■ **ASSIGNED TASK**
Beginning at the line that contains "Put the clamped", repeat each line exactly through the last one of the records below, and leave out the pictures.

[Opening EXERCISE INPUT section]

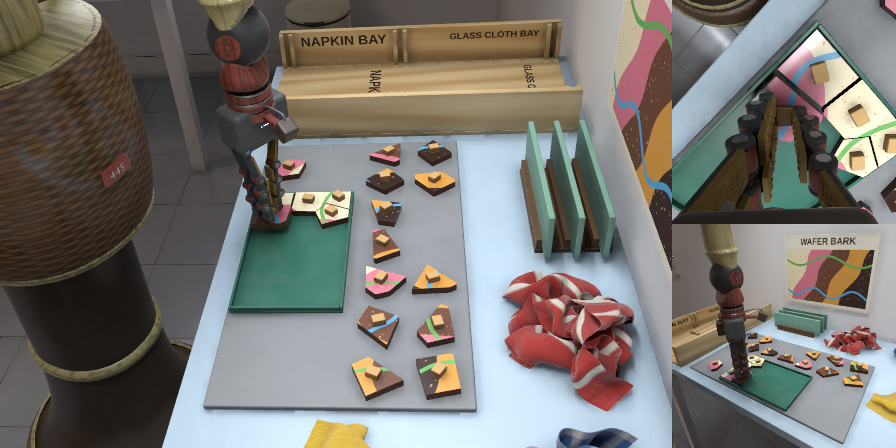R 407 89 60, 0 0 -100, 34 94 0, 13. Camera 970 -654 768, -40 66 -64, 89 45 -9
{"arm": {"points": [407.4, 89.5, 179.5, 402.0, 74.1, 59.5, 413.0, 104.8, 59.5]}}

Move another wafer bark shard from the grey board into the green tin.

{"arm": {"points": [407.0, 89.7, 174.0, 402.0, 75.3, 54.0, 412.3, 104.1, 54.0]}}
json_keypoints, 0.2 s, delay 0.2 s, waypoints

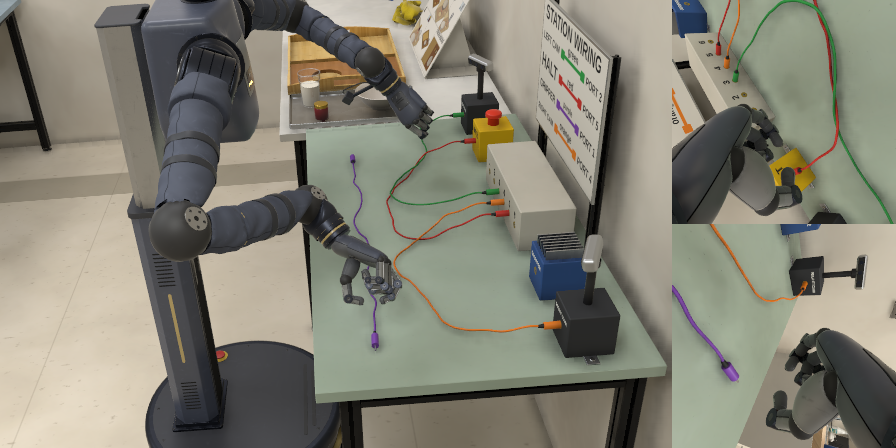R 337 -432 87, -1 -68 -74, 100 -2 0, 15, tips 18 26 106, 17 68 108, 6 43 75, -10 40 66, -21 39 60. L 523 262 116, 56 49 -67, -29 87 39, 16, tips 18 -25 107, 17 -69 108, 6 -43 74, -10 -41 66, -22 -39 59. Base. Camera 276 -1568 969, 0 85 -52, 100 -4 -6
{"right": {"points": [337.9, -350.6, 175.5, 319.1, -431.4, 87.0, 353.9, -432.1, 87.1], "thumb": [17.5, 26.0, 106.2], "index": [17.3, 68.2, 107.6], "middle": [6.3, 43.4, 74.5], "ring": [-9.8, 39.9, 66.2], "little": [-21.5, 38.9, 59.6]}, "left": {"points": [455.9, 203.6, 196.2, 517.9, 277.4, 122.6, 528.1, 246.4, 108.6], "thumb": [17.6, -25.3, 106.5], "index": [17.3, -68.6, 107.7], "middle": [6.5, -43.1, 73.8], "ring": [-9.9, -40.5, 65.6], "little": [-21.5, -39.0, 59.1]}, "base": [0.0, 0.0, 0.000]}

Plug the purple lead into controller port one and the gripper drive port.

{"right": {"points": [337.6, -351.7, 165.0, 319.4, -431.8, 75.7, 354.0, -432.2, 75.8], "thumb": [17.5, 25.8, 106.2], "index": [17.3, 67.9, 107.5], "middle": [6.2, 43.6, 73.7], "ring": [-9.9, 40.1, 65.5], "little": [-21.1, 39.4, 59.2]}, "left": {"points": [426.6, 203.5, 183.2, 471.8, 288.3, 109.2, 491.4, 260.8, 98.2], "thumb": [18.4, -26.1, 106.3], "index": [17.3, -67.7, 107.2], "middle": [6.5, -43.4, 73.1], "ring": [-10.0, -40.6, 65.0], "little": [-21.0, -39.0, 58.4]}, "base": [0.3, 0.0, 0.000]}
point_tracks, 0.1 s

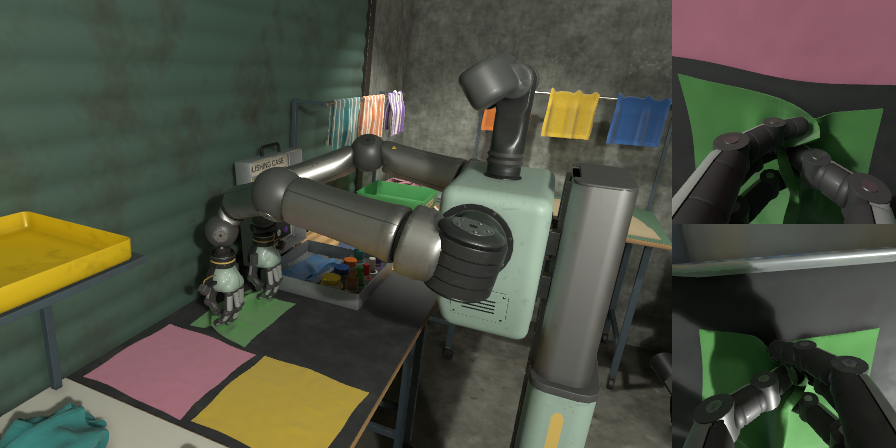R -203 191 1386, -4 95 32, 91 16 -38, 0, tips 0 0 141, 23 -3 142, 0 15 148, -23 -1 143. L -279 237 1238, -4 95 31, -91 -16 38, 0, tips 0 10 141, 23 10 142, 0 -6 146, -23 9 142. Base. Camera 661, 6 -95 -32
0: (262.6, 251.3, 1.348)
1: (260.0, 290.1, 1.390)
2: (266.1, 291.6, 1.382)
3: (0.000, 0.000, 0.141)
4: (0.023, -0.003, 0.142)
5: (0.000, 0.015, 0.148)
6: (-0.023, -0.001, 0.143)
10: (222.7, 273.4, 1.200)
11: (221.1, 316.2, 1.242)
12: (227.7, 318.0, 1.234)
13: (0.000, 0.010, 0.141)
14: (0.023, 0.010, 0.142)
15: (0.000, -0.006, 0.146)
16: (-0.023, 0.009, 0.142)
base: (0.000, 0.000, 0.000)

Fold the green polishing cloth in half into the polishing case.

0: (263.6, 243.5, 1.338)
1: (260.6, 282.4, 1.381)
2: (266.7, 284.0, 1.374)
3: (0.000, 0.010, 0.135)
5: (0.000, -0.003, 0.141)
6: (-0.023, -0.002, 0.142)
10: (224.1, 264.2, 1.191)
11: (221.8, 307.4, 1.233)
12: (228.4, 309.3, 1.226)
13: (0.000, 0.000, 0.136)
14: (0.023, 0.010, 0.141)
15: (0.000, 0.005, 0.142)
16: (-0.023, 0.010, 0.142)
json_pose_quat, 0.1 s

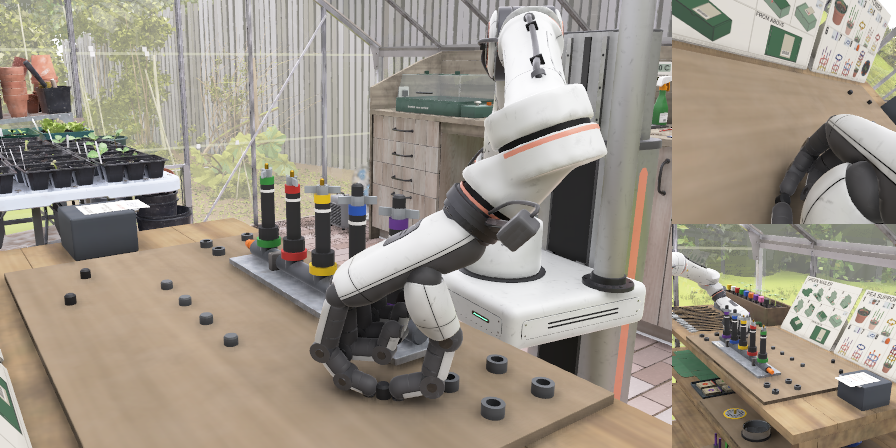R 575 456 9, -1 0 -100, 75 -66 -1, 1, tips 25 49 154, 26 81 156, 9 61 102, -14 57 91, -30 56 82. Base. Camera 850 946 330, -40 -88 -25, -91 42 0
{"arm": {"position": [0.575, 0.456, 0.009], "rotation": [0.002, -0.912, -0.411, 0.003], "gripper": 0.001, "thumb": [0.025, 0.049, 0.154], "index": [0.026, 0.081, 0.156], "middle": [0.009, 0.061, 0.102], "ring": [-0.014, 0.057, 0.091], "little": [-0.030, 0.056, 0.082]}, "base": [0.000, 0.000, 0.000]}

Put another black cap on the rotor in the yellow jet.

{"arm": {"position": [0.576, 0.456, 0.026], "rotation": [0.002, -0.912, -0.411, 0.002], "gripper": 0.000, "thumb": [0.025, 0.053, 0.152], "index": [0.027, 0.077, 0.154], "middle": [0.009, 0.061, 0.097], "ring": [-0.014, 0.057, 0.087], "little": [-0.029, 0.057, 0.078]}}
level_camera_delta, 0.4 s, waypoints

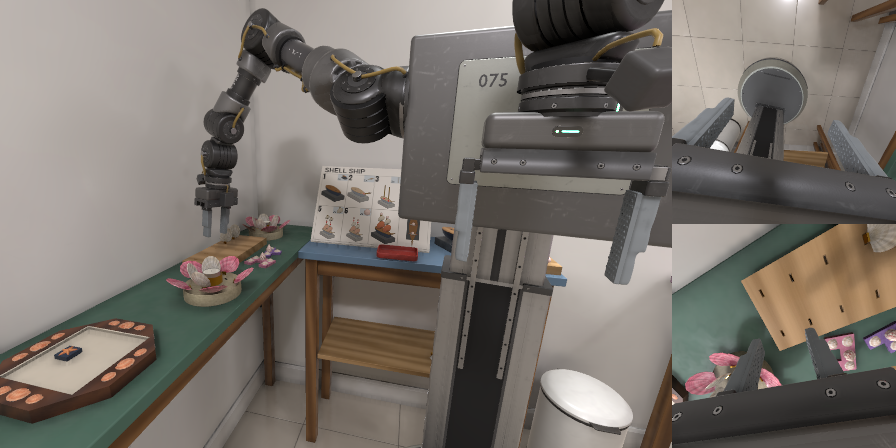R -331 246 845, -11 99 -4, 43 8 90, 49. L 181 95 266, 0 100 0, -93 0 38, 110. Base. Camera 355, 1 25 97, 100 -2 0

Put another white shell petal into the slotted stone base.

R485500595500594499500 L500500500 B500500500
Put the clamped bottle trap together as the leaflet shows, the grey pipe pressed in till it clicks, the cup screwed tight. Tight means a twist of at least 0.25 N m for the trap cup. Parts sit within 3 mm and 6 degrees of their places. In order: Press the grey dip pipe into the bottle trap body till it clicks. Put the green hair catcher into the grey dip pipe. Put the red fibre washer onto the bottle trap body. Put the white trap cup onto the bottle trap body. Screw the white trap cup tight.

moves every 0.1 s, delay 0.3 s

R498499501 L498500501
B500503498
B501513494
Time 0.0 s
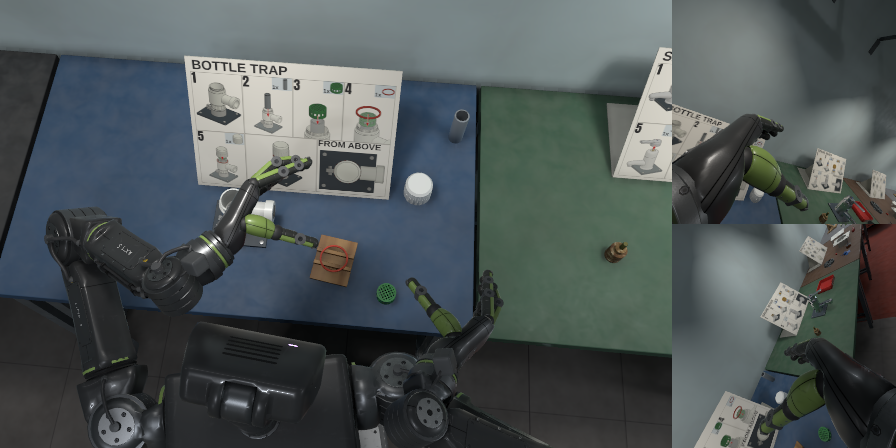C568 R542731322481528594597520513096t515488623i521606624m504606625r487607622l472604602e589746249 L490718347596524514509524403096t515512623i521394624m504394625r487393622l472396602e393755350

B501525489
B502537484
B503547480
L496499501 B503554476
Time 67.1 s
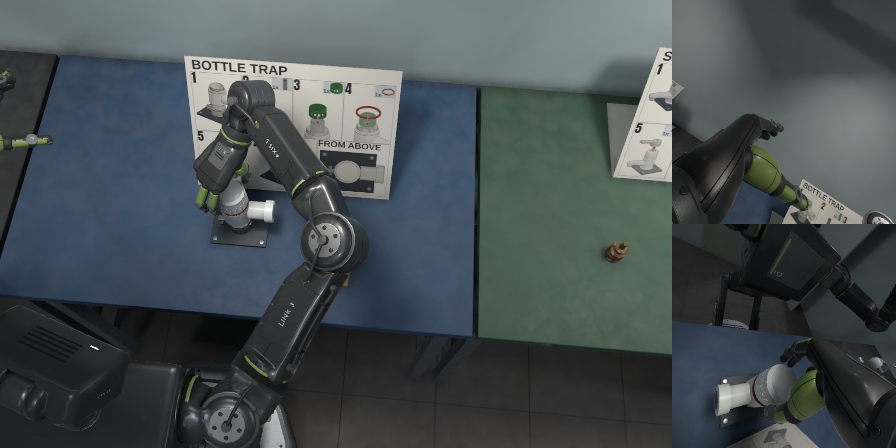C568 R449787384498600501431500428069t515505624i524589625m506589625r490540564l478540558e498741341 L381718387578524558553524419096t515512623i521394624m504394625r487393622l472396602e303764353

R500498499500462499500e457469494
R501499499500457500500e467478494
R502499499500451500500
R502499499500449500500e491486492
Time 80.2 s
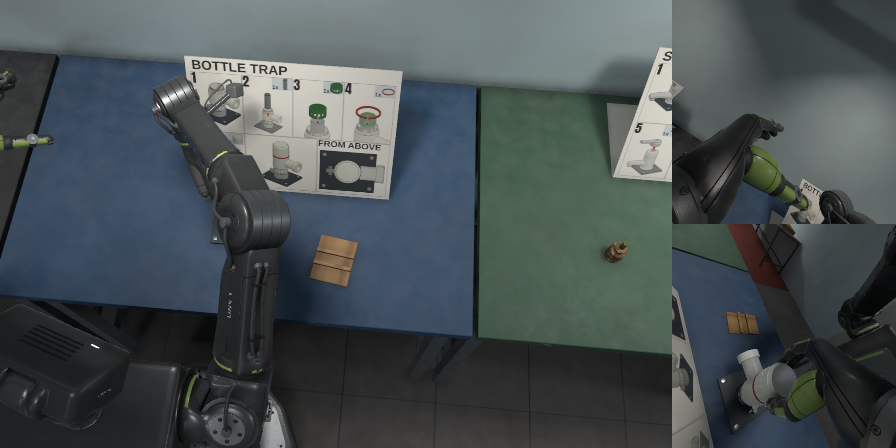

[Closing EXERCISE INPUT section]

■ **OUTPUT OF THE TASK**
Put the clamped bottle trap together as the leaflet shows, the grey pipe pressed in till it clicks, the cup screwed tight. Tight means a twist of at least 0.25 N m for the trap cup. Parts sit within 3 mm and 6 degrees of their places. In order: Press the grey dip pipe into the bottle trap body till it clicks. Put the green hair catcher into the grey dip pipe. Put the red fibre washer onto the bottle trap body. Put the white trap cup onto the bottle trap body. Screw the white trap cup tight.

moves every 0.1 s, delay 0.3 s

R498499501 L498500501
B500503498
B501513494
Time 0.0 s
C568 R542731322481528594597520513096t515488623i521606624m504606625r487607622l472604602e589746249 L490718347596524514509524403096t515512623i521394624m504394625r487393622l472396602e393755350

B501525489
B502537484
B503547480
L496499501 B503554476
Time 67.1 s
C568 R449787384498600501431500428069t515505624i524589625m506589625r490540564l478540558e498741341 L381718387578524558553524419096t515512623i521394624m504394625r487393622l472396602e303764353

R500498499500462499500e457469494
R501499499500457500500e467478494
R502499499500451500500
R502499499500449500500e491486492
Time 80.2 s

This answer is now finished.